1. An aluminum electrode for a battery comprising aluminum powder and a gel polymer as a binder.

2. The aluminum electrode of claim 1, further comprising an electrically conductive network.

3. The aluminum electrode of claim 1, wherein the electrically conductive network includes carbon black, a carbon nanomaterial, graphene, graphite, a conductive polymer, acetylene black, ketjen black, or inert metal particles.

4. The aluminum electrode of claim 3, wherein the carbon nanomaterial includes carbon nanotubes or fullerenes.

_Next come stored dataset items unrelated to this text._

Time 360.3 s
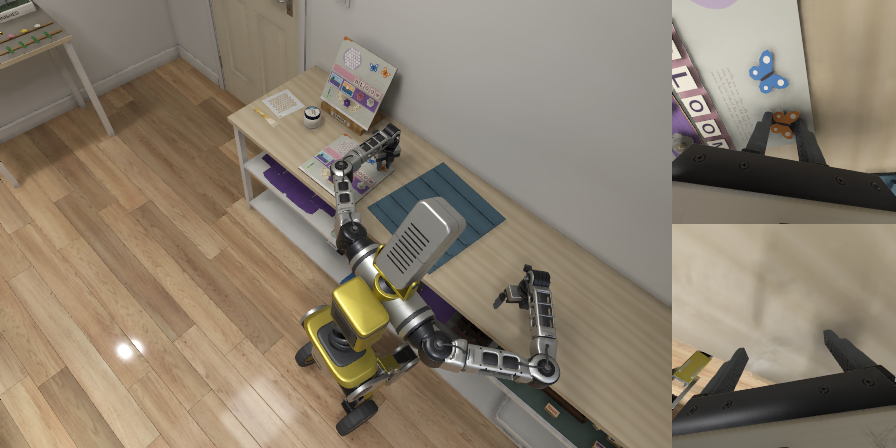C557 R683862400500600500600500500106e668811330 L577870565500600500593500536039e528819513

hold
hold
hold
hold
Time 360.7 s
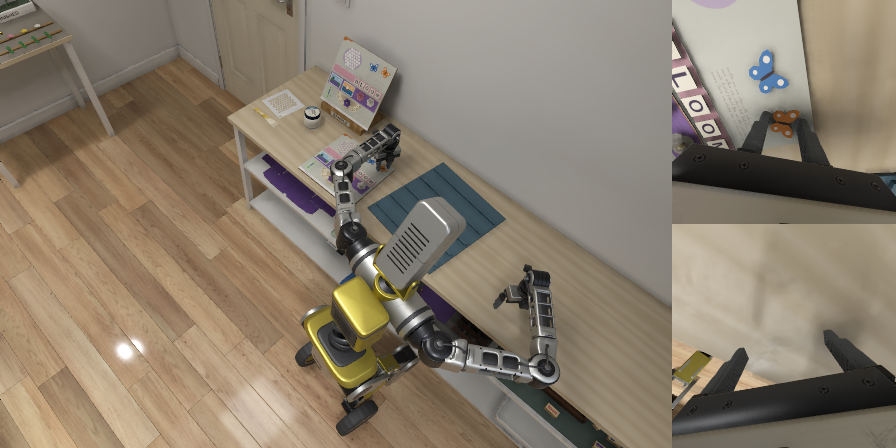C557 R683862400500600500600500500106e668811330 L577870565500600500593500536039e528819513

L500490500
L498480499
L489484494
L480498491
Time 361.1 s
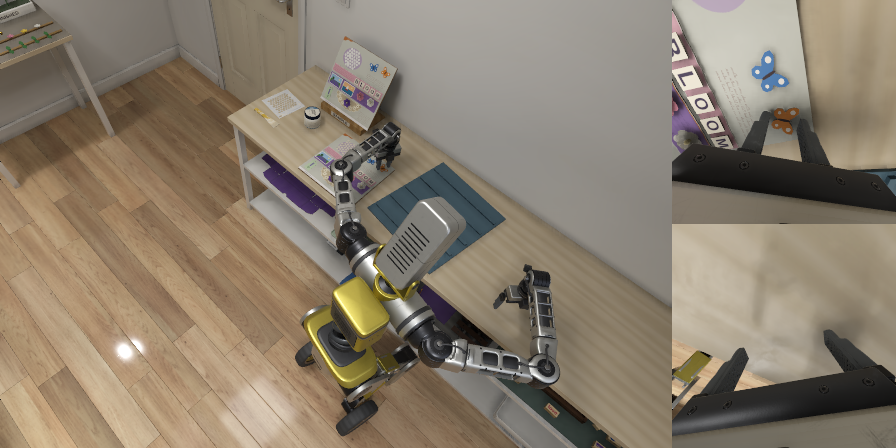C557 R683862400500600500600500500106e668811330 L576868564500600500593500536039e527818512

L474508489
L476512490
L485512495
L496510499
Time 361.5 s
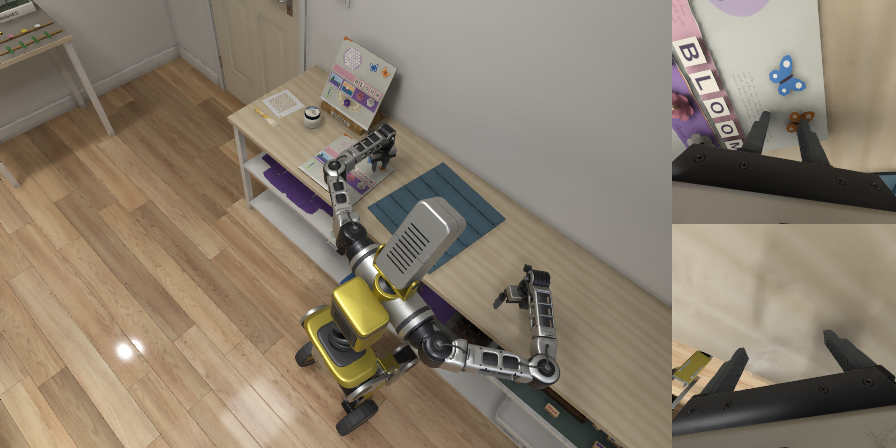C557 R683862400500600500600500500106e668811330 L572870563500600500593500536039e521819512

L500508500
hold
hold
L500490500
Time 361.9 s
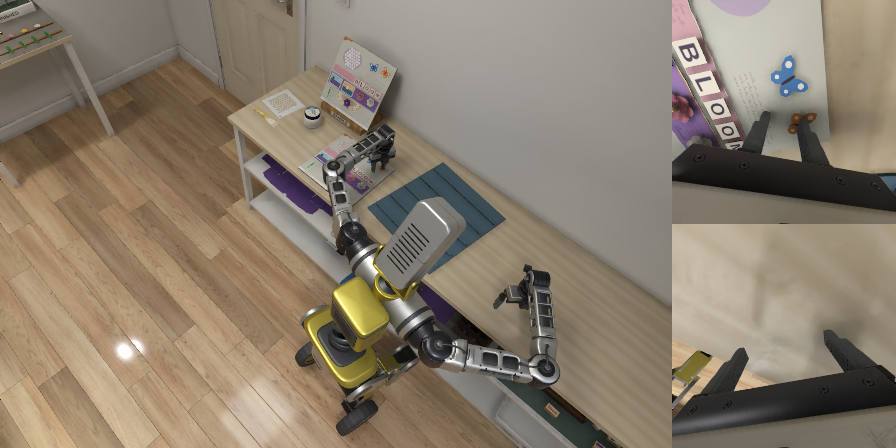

5. The aluminum electrode of claim 1, wherein the electrically conductive network includes acetylene black.

6. The aluminum electrode of claim 1, wherein the gel polymer includes a fluorinated polyolefin, polyacrylonitrile (PAN), poly(ethylene oxide) (PEO), poly(vinylidene fluoride) (PVDF), or poly(methyl methacrylate) (PMMA).

7. The aluminum electrode of claim 6, wherein the fluorinated polyolefin includes a polyvinylidene fluoride, a polytetrafluoroethylene, a polyhexafluoropolypropylene, or a combination thereof.

8. The aluminum electrode of claim 6, wherein the fluorinated polyolefin is a copolymer of a polyvinylidene fluoride, a polytetrafluoroethylene, a polyhexafluoropolypropylene, or a combination thereof.

9. The aluminum electrode of claim 1, wherein the gel polymer includes poly(vinylidene fluoride)-co-hexafluoropropylene.

10. A carbon electrode for a battery comprising a carbon powder and a gel polymer as a binder.

11. The carbon electrode of claim 10, wherein the carbon powder includes carbon black, a carbon nanomaterial, graphene, graphite, a conductive polymer, acetylene black, or ketjen black.

12. The carbon electrode of claim 11, wherein the carbon nanomaterial includes carbon nanotubes or fullerenes.

13. The carbon electrode of claim 10, wherein the gel polymer includes a fluorinated polyolefin, polyacrylonitrile (PAN), poly(ethylene oxide) (PEO), poly(vinylidene fluoride) (PVDF), or poly(methyl methacrylate) (PMMA).

14. The carbon electrode of claim 13, wherein the fluorinated polyolefin includes a polyvinylidene fluoride, a polytetrafluoroethylene, a polyhexafluoropolypropylene, or a combination thereof.

15. The carbon electrode of claim 13, wherein the fluorinated polyolefin is a copolymer of a polyvinylidene fluoride, a polytetrafluoroethylene, a polyhexafluoropolypropylene, or a combination thereof.

16. The carbon electrode of claim 13, wherein the fluorinated polymer includes poly(vinylidene fluoride)-co-hexafluoropropylene.

17. A dual-ion battery comprising:

an aluminum electrode of claim 1; and

an electrolyte.

18. The dual-ion battery of claim 17, further comprising a carbon electrode and a separator between the aluminum electrode and the carbon electrode.

19. The dual-ion battery of claim 17, wherein the electrolyte comprises an ionic liquid electrolyte.

20. The dual-ion battery of claim 19, wherein the ionic liquid electrolyte includes a chloride salt.

21. The dual-ion battery of claim 19, wherein the ionic liquid electrolyte includes an imidazolium chloride.

22. The dual-ion battery of claim 19, wherein the ionic liquid electrolyte includes 1-ethyl-3-methylimidazolium chloride and aluminum chloride.

23. A method of manufacturing an electrode comprising:

casting a mixture of a gel polymer and an electrically conductive material selected from the group consisting of carbon black, a carbon nanomaterial, graphene, graphite, a conductive polymer, acetylene black, ketjen black, or inert metal particles to form a wet film; and

drying the wet film.

24. The method of claim 23, further comprising including metal particles in the mixture.

25. The method of claim 24, wherein the metal particles include aluminum powder.

26. The method of claim 23, wherein the electrically conductive material includes acetylene black or graphite powder.

27. The method of claim 23, wherein the gel polymer includes a fluorinated polyolefin, polyacrylonitrile (PAN), poly(ethylene oxide) (PEO), poly(vinylidene fluoride) (PVDF), or poly(methyl methacrylate) (PMMA).